Nutrition, Metabolism and Genomics Group, Division of Human Nutrition and Health, Wageningen University & Research, Stippeneng 4, 6708 WE, Wageningen, The Netherlands.
Human and Animal Physiology, Wageningen University & Research, De Elst 1, 6708 WD, Wageningen, The Netherlands.

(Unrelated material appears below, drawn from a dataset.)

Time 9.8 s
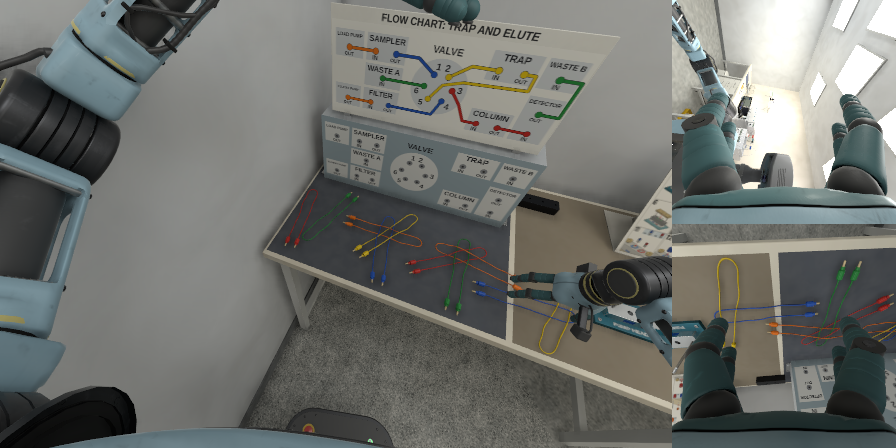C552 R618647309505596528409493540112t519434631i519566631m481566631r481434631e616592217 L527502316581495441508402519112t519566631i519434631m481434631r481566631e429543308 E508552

BMC Bioinformatics. 2021 Nov 29;22(1):574. doi: 10.1186/s12859-021-04488-8.
Several computational methods have been developed that integrate transcriptomics data with genome-scale metabolic reconstructions to increase accuracy of inferences of intracellular metabolic flux distributions. Even though existing methods use transcript abundances as a proxy for enzyme activity, each method uses a different hypothesis and assumptions. Most methods implicitly assume a proportionality between transcript levels and flux through the corresponding function, although these proportionality constant(s) are often not explicitly mentioned nor discussed in any of the published methods. E-Flux is one such method and, in this algorithm, flux bounds are related to expression data, so that reactions associated with highly expressed genes are allowed to carry higher flux values.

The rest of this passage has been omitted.